23 Mart 2004 04:00
Bu hayat değişmeli
GÜNÜN YAZILARI
İnönü, Gebze'nin en yoksul mahalleleri arasında yer alıyor. Yoksulluğun başlıca nedeni işsizlik. Kahveler öğle saatlerinde bile tıklım tıklım gençlerle dolu.
Ama bu kuru bir kalabalık. Kahvelerden birinin sahibi olan Burçay Karakaya, veresiye defterini gösteriyor. 2.5-3 milyar lira civarında alacağı olduğunu söyleyen Karakaya, "İşi yok adamın nereden ödeyecek. Alacakların yüzde 90'ından umudu kestim" diye konuşuyor. Saat ilerleyip de mahalleye karanlık çökünce daha bir kalabalıklaşıyor kahve. Şakalar, oyun seslerine karışıyor.

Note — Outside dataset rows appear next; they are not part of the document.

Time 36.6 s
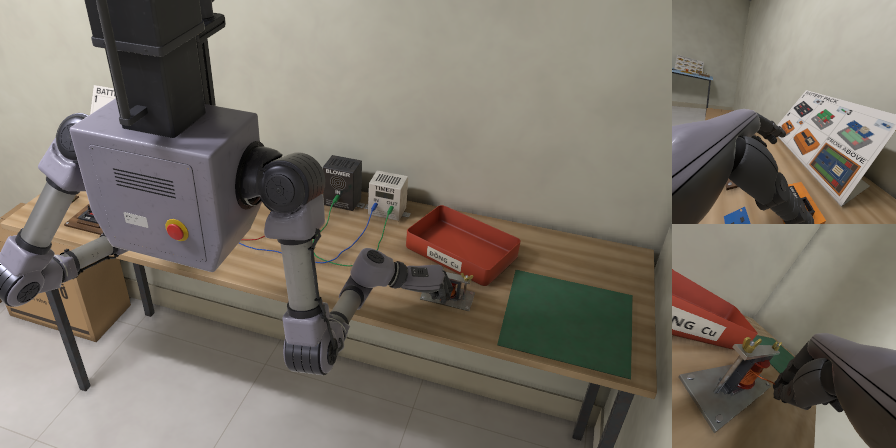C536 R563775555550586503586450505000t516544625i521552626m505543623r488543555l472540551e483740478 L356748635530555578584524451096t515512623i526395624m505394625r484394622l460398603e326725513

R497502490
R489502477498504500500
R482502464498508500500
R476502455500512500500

Bu gürültü içinde konuşmaya başlıyor Levent Yıldız ve mahalledeki gençlerin yüzde 70'inin ilkokul mezunu olduğunu anlatıyor. Düzgün bir parkı olmayan, yolları çamurlu mahallenin en büyük derdinin işsizlik olduğunu söyleyen Yıldız "Bu mahallenin gençlerine iş vermiyorlar" diyor.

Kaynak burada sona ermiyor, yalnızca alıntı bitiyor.